Cuando acabó de comer se sentía curada. Su cuerpo percibía esa grata expansión de sí que acompaña a la asimilación del esfuerzo y alimento en el reposo. Mirase adonde mirase en su consciencia corporal, no había rastro de debilidad alguna ni de ninguno de los síntomas asociados a su enfermedad. Usha quería creer que era así. Quería creer que había sido tan fácil ganar la batalla, que el mal sueño había acabado y que ahora retornaría a Pradib, crecida por la conquista. Se tumbó en la hierba mirando la cúpula del cielo, llena de gratitud por aquel instante, y permitió que su ser se deslizara hacia un sueño que coronase aquella consciencia de reposo. La imagen de un pájaro le cerró los ojos. En el pozo de sus ensueños, el ave se transformó en un gran cuervo que volando la llevaba sobre un mar de niebla hacia un horizonte denso y negro. No recordaría nada más de las horas que pasó dormida, salvo que unos seres semejantes a minotauros la estaban empalando en una lanza de ardiente acero antes de despertar. Usha renació con un aullido. Fuego y hierro le atravesaban las entrañas; náuseas le estrangulaban la garganta, tan intensas como si quisiese vomitar la Tierra. La realidad toda se había hecho pura repugnancia. Como si nadase en un océano de excrementos, para no ensuciar la tierra en la que había dado gracias al cielo, Usha trastabilló hasta el pie de un árbol y apoyada en su tronco arrojó sangre, flema y alimento retorciéndose con arcadas monstruosas. Jadeó y gimió, con ojos húmedos de rabia líquida.

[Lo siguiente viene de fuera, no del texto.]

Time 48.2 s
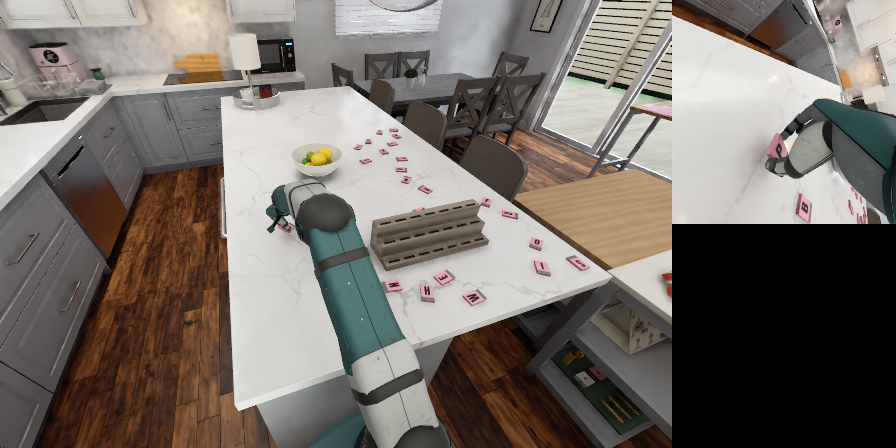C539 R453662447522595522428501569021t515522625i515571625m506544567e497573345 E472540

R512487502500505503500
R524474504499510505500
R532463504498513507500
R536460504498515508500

No le quedaron fuerzas más que para yacer, y pronto perdió la noción de dónde. Osciló de la vigilia a la duermevela y de esta a la pesadilla en el carro de fuego de su fiebre fiera. El dolor era un torrente brutal en el centro de su cuerpo derrubiando las orillas aún inmunes de su carne. El tiempo fue un aluvión de incoherencias y su memoria dejó de ordenarlo en secuencias comprensibles. Frío y calor volaron sobre ella como vientos y picotearon sus entrañas como aves carroñeras. Dos veces más logró incorporarse para arrojar su flema y la tercera creyó morir en las arcadas punzantes de una náusea vacía de todo, hasta de sangre.

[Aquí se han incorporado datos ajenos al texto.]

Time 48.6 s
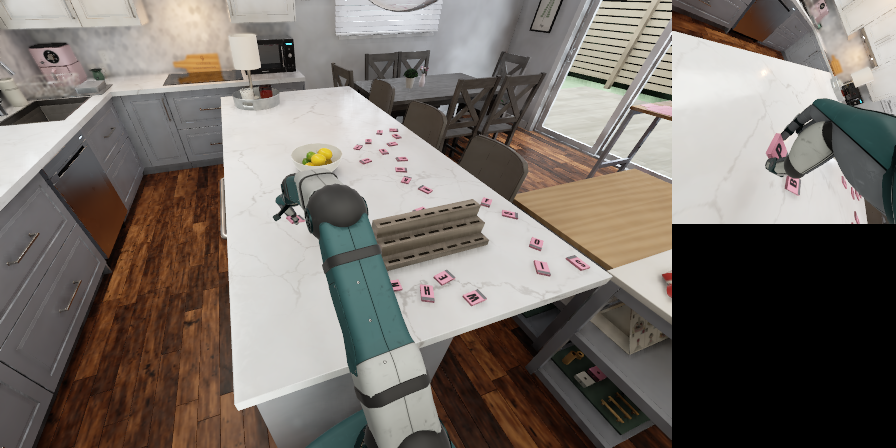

Cayó la noche. Una noche. Usha no sabía si habían pasado minutos o milenios de dolor. Ante ella vio una figura obscura llamarla, un ser atroz… pero un ser amable. Usha sabía que aquella forma corporizando el Vacío no venía a imponerle nada, sino sólo en busca de su consentimiento. Sus gestos eran suaves, convincentes, y Usha la obedeció. Se levantó con facilidad y se sintió bien fuera de su cuerpo sufriente. Miró al suelo donde yacía y vio una gavilla de dolor casi consumida por el fuego de la fiebre. Caminó hasta la forma. Un largo capuz negro vestía a la Nada y el rostro era el del cuervo de su sueño. Sonrió terriblemente, pero Usha no vio más que la promesa de la paz en la mueca aniquiladora. La forma quería mostrarle algo: cuando Usha miró, se creó la imagen. Era un sarcófago, acogedor como el hogar. La forma lo abrió y Usha vio dentro una forma durmiente, su forma, su forma era la muerte, de pie junto a ella y al mismo tiempo yaciente… tan deseable. Usha puso un pie dentro de la caja y se dispuso a dejarse caer… Un abismo sin fin, sin fondo, sin límite, hecho de la misma alma y substancia del caer… y del no ser.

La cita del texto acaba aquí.